= Harjot Kamal Singh =

Indian politician

Harjot Kamal Singh (born 16 March 1967) is an Indian politician. He was a member of the Punjab Legislative Assembly representing the Moga Constituency Assembly during 2017-2022 and is a member of Bharatiya Janta Party. Qualifications; BAMS, MBA. By profession, he is an Ayurveda doctor and runs a rural hospital named "Bhai Bishan Singh Memorial Bharj Hospital" at Ajitwal (Moga).

==Political career==
Harjot Kamal is connected with Bharatiya Janata Party. He was a Member of the Legislative Assembly (MLA) of Moga, Punjab. He has remained secretary of Punjab Pradesh Congress Committee (PPCC) & also Punjab State Chairman of Social Media & IT Cell of Punjab Pradesh Congress Committee (PPCC).

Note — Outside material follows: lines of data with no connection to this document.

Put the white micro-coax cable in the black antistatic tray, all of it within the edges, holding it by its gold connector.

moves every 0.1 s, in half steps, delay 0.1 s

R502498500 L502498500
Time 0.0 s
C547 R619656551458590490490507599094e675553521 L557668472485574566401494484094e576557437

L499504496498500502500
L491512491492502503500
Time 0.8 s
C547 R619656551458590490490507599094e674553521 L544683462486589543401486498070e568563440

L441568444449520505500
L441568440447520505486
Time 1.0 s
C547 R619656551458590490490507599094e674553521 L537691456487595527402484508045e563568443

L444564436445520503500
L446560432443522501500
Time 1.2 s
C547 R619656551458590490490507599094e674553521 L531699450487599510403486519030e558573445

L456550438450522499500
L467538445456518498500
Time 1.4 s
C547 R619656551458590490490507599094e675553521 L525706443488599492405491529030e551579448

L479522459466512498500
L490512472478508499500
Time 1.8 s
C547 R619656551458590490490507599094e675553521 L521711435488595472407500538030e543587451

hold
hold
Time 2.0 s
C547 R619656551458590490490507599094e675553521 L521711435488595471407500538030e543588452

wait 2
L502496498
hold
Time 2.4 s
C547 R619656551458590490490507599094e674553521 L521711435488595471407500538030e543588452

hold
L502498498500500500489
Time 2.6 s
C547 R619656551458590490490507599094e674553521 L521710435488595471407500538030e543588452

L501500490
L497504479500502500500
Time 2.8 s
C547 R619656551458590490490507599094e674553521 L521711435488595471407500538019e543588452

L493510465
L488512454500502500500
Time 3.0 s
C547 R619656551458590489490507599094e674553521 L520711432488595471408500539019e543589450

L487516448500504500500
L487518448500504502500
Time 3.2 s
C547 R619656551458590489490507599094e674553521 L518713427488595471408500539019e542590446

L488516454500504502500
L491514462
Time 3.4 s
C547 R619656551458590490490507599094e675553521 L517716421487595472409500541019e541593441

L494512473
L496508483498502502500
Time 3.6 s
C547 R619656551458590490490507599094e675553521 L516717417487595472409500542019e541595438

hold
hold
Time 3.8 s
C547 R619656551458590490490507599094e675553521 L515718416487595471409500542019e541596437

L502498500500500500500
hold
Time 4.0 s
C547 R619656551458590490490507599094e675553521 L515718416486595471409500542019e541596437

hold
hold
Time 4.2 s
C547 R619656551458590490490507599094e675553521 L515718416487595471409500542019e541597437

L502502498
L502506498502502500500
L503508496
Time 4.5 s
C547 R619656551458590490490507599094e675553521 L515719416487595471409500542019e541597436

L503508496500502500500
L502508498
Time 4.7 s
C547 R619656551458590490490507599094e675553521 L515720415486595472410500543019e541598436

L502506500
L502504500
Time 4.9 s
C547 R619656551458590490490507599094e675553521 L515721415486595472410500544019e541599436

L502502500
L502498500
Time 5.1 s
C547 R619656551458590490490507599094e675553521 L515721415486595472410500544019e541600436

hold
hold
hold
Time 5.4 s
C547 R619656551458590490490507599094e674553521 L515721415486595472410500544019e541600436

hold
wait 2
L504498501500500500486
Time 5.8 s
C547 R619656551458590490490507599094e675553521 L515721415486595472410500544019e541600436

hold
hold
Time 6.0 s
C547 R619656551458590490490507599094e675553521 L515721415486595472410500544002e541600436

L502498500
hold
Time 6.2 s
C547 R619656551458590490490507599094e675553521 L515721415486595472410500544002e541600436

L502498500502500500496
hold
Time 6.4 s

He was the district general secretary of National Students' Union of India during his student life from 1987 to 1990. Later, he joined the Youth Congress and was the secretary of Punjab Youth Congress from 2000 to 2004, followed by general secretary of Pradesh Youth Congress from 2005 to 2007. He is the state organizing secretary of the National Integrated Medical Association (NIMA) as well.

== Posts held ==
Harjot Kamal Singh was a general secretary of Shri Guru Nanak Dev Educational Society (Regd.) Moga w.e.f. 1995, he is running various educational colleges and institutions such as Industrial Training Institute (ITI), Polytechnic, Management, college of education Institutions in the name of "Lala Lajpat Rai". He is a Management Member of G.G.S Technical Institutes.